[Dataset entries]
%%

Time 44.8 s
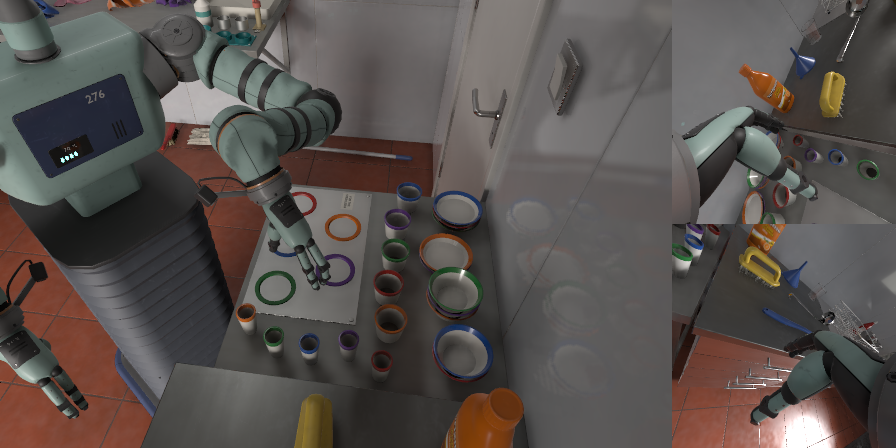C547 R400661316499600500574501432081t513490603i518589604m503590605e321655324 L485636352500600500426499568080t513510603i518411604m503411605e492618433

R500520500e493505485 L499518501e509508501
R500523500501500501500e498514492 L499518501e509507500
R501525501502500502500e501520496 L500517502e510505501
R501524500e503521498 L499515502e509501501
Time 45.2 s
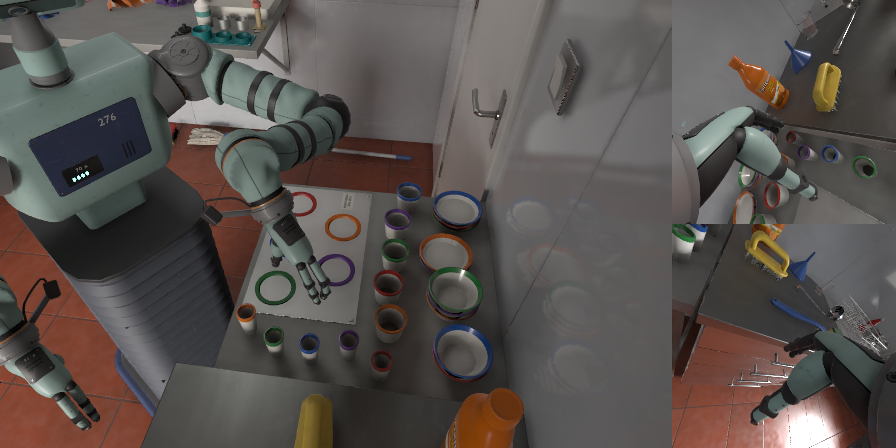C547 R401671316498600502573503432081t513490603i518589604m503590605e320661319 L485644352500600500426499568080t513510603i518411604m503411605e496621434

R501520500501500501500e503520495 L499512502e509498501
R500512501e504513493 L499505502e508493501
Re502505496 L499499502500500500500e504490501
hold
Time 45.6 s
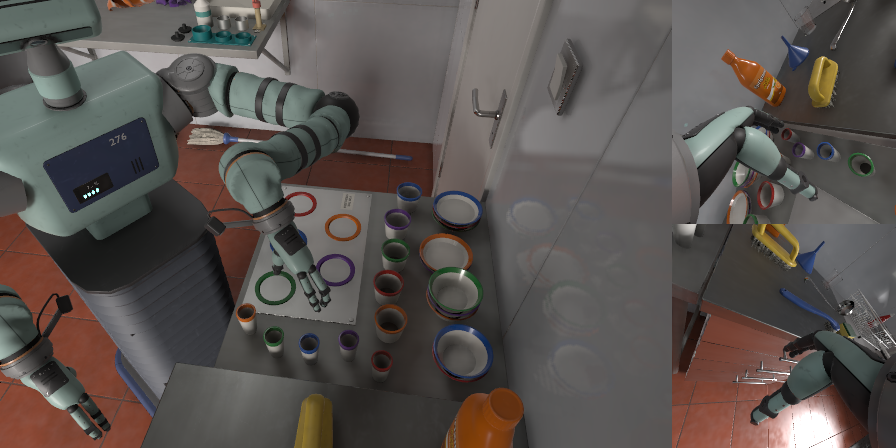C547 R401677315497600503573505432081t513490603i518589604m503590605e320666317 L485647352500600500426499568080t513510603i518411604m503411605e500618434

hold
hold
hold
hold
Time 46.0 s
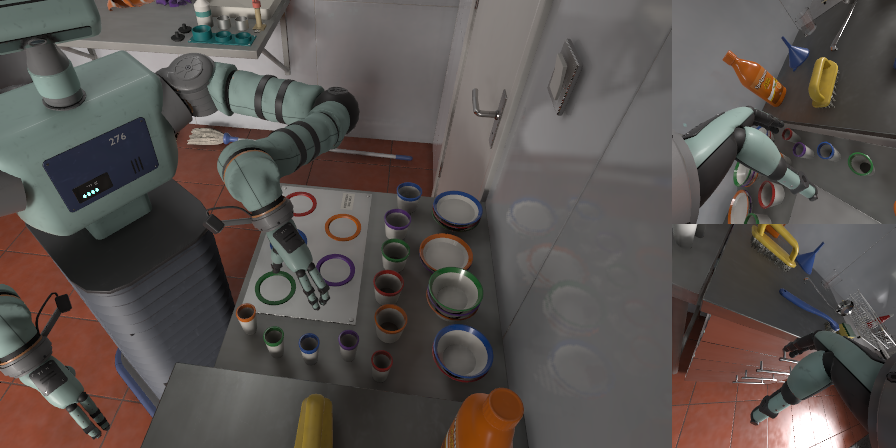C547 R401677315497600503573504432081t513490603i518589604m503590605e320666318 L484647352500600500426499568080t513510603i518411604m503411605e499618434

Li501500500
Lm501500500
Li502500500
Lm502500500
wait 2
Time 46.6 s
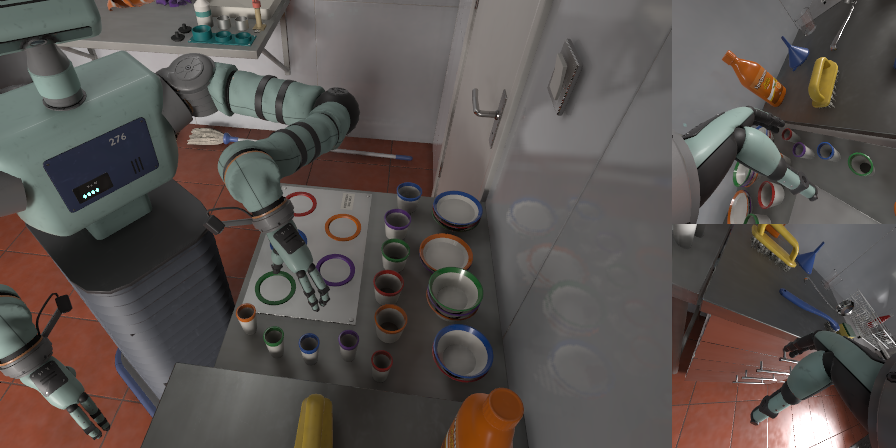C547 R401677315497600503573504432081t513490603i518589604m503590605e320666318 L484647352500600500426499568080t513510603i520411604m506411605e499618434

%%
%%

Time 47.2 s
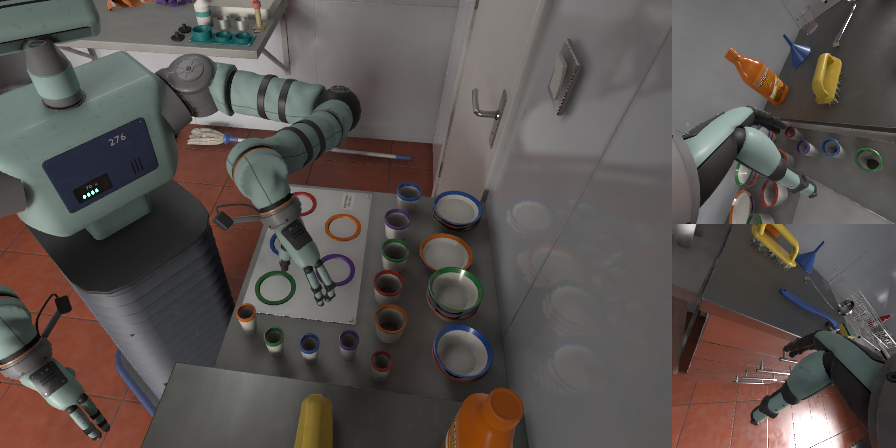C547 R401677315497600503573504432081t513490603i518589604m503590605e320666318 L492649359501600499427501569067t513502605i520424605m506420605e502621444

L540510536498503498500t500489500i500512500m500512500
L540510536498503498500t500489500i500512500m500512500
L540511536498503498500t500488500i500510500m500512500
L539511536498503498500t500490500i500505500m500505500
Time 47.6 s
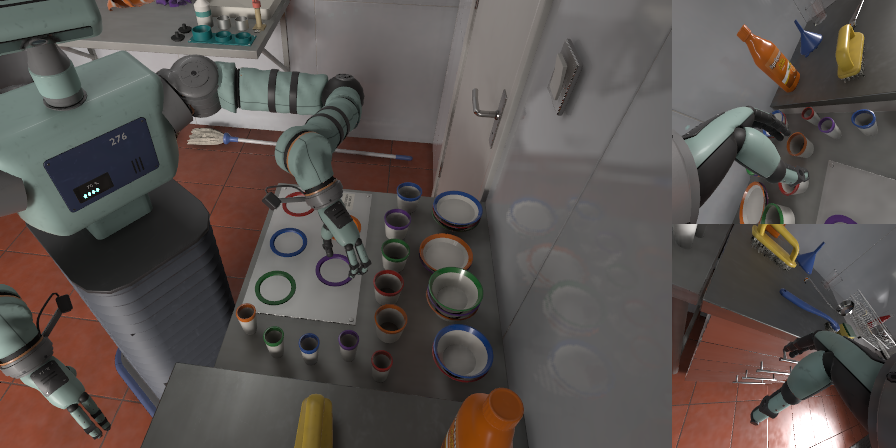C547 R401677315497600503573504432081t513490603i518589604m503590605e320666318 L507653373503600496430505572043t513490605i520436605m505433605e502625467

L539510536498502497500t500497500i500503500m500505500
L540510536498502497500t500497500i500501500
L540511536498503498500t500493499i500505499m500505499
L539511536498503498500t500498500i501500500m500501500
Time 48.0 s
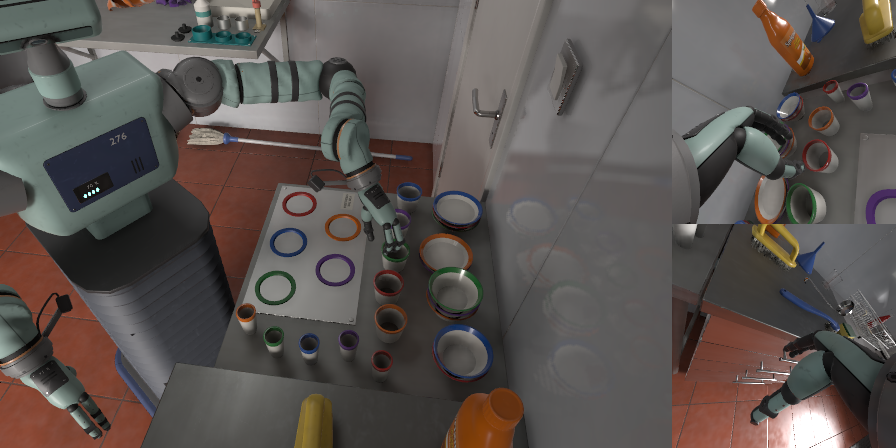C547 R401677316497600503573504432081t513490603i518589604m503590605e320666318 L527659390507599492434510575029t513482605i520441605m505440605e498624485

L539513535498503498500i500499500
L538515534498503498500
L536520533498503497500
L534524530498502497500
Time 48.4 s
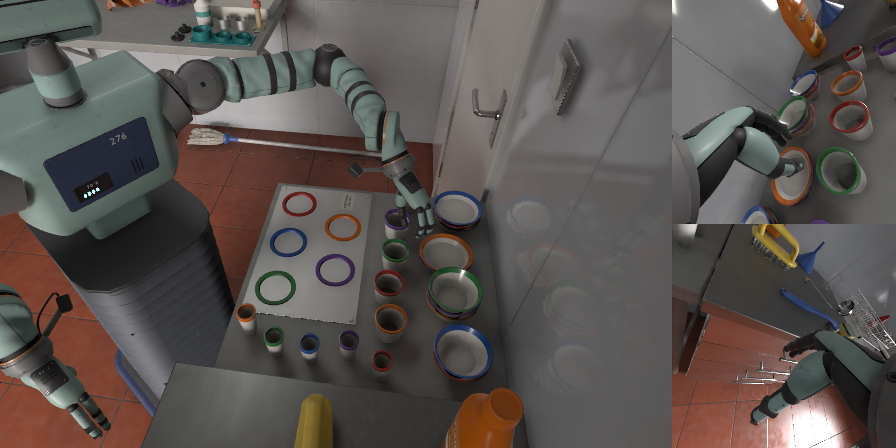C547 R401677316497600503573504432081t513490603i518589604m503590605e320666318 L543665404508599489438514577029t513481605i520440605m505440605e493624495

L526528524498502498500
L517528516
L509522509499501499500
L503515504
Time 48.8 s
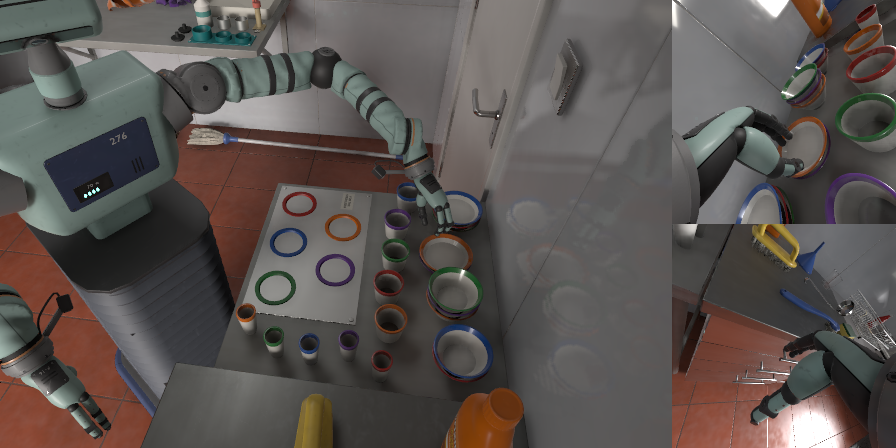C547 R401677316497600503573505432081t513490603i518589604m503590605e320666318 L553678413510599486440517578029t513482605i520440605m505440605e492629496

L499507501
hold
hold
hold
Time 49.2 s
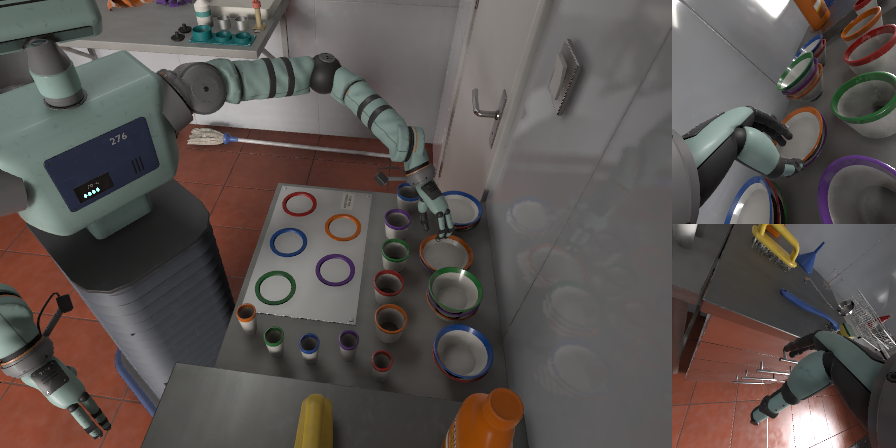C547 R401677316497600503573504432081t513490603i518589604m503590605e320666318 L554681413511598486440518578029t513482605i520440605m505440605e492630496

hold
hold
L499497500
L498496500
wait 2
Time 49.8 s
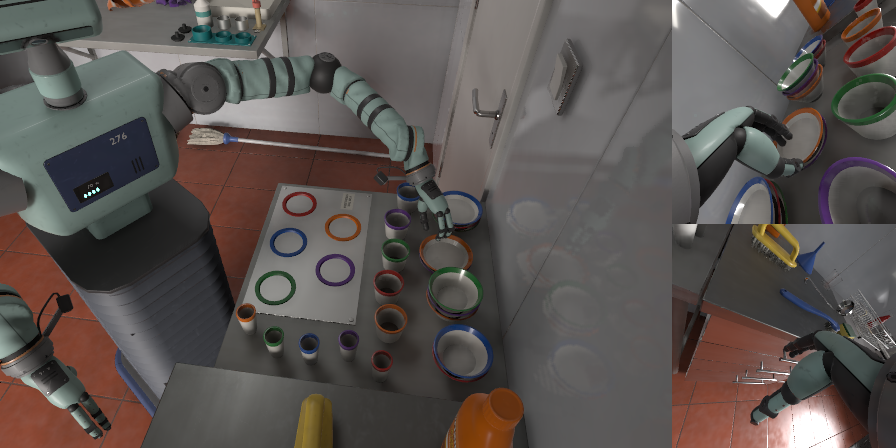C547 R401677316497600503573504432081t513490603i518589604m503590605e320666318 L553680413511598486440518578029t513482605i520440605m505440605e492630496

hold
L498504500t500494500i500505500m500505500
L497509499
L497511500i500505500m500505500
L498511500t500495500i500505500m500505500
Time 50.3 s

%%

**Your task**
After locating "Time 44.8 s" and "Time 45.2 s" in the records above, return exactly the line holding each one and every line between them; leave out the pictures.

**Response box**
Time 44.8 s
C547 R400661316499600500574501432081t513490603i518589604m503590605e321655324 L485636352500600500426499568080t513510603i518411604m503411605e492618433

R500520500e493505485 L499518501e509508501
R500523500501500501500e498514492 L499518501e509507500
R501525501502500502500e501520496 L500517502e510505501
R501524500e503521498 L499515502e509501501
Time 45.2 s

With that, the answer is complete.